Long-standing GLNS client Marley Spoon SE (“Marley Spoon”), a leading meal-kit provider listed on the Australian Securities Exchange ASX, has entered into a business combination agreement (“BCA”) for a DE-SPAC transaction with 468 SPAC II SE (“468 SPAC II”), a Luxembourg-based special purpose acquisition vehicle listed on the Frankfurt Stock Exchange. The BCA is subject to customary closing conditions, including approval by the shareholders of 468 SPAC II.
To implement the transaction, 468 SPAC II has entered into agreements with certain shareholders relating to the sale and transfer of a controlling stake in Marley Spoon. The business combination is to be effected on a share-for-share basis against the issuance of new shares in 468 SPAC II.
Following consummation of the business combination, 468 SPAC II intends to make a direct offer to acquire the CHESS Depositary Interests over Marley Spoon shares listed on ASX from the remaining shareholders at substantially the same commercial terms as under the agreements with the rolling shareholders (including the same exchange ratio).
In addition, prior to the business combination, Marley Spoon intends to increase its share capital by an aggregate amount of up to EUR 35 million against cash contributions by its existing investors 468 Capital II GmbH & Co. KG and Union Square Ventures as well as other private investors.
In connection with the transaction, the current debt facility of Marley Spoon with Runway Growth Capital will also be amended.
Upon completion of the business combination, 468 SPAC II is expected to be named Marley Spoon SE and will be led by Marley Spoon’s current management team, including Marley Spoon’s founder, Fabian Siegel, who will be the CEO of the combined entity.
The deal was led and coordinated in-house by Marley Spoon’s General Counsel, Dr.
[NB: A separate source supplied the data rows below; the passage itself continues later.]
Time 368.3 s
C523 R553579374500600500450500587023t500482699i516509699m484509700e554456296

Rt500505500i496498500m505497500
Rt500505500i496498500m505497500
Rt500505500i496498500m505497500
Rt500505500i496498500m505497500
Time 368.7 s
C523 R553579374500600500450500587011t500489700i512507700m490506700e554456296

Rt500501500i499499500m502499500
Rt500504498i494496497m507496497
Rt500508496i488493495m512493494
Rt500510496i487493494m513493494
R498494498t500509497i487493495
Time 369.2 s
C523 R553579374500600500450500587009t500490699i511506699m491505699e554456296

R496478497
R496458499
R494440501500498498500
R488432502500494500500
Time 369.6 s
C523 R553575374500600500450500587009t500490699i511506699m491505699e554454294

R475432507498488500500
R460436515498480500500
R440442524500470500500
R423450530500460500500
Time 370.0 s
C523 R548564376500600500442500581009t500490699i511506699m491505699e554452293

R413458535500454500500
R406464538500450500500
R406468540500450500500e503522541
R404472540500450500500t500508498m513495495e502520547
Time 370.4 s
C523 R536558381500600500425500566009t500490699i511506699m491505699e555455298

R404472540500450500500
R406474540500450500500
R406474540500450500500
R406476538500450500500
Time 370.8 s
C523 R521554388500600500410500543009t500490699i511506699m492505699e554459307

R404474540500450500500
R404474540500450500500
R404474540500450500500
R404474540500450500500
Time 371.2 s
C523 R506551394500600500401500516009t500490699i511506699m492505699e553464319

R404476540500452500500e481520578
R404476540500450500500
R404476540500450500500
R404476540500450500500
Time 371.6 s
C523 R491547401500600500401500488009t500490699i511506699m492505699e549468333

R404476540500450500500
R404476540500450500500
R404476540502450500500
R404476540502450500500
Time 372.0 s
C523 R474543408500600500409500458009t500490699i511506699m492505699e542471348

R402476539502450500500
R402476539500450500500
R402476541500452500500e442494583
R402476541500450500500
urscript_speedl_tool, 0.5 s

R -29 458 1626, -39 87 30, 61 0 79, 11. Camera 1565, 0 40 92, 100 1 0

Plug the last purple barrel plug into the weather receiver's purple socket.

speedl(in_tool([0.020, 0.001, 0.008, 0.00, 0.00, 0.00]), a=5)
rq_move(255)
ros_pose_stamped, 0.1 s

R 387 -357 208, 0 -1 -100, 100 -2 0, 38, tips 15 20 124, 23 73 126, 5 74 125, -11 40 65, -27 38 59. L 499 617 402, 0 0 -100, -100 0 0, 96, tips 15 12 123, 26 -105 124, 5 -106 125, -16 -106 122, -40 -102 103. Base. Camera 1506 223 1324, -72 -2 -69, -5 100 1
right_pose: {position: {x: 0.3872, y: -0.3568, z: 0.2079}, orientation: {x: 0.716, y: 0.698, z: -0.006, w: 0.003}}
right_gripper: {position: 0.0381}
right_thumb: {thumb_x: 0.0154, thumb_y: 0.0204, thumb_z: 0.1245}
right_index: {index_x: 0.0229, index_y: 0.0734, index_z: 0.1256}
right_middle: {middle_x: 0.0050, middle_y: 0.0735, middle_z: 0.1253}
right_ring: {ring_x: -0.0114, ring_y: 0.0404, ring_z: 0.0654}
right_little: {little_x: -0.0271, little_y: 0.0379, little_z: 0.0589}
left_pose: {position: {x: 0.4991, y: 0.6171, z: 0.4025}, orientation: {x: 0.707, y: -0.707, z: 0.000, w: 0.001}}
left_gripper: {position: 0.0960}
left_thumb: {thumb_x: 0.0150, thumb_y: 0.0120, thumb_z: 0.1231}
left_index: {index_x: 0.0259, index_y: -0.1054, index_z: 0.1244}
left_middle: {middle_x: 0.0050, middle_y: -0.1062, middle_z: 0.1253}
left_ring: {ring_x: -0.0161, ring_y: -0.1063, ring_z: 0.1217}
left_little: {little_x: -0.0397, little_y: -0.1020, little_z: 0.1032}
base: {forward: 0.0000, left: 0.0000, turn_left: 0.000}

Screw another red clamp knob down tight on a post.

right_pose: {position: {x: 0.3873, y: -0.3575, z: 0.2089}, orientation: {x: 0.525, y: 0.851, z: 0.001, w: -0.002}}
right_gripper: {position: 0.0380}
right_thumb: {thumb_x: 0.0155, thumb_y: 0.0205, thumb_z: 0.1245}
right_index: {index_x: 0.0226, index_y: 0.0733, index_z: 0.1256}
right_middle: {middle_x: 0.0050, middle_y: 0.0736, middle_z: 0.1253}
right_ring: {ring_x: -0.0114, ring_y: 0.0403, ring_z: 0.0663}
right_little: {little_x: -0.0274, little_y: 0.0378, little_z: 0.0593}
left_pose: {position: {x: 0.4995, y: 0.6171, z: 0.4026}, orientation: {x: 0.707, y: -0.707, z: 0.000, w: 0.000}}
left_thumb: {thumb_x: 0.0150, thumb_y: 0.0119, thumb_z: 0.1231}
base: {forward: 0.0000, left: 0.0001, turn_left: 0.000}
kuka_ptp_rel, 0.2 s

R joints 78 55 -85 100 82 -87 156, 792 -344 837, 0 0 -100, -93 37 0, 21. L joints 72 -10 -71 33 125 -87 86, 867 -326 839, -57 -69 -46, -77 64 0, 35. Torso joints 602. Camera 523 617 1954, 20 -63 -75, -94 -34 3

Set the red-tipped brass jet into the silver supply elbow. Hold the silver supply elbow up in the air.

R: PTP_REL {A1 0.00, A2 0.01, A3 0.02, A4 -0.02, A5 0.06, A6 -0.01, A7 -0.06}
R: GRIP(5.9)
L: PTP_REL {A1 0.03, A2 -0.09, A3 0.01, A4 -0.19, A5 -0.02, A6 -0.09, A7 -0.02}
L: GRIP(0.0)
Mathias Hansen.
GLNS acted as lead German counsel for Marley Spoon. The GLNS team advising Marley Spoon was led by Dr. Daniel Gubitz (M&A) and Dr. Bernd Graßl (Corporate/Capital Markets), and also included Malte Krohn (Corporate/Capital Markets), Dr. Anselm Lenhard (Finance) and Andreas Scheidle (Tax).
Other legal and tax advisers on the intended business combination include Clayton Utz (Australian legal counsel to Marley Spoon), Latham & Watkins (US Securities and US Finance law counsel to Marley Spoon), Stibbe (Luxembourg legal and tax counsel to Marley Spoon), DLA Piper (Legal counsel to Marley Spoon’s supervisory board), Sullivan & Cromwell (German & US legal counsel to 468 SPAC II), Flick Gocke Schaumburg (German tax counsel to 468 SPAC II), Gilbert + Tobin (Australian legal counsel to 468 SPAC II), Arendt & Medernach (Luxembourg legal counsel to 468 SPAC II), Osborne Clarke (German legal counsel to Union Square Ventures), Gunderson & Dettmer (US legal counsel to Union Square Ventures), and Sidley Austin (US legal counsel to Runway Growth Capital). Greenhill acted as investment bank for Marley Spoon, and Berenberg for 468 SPAC II.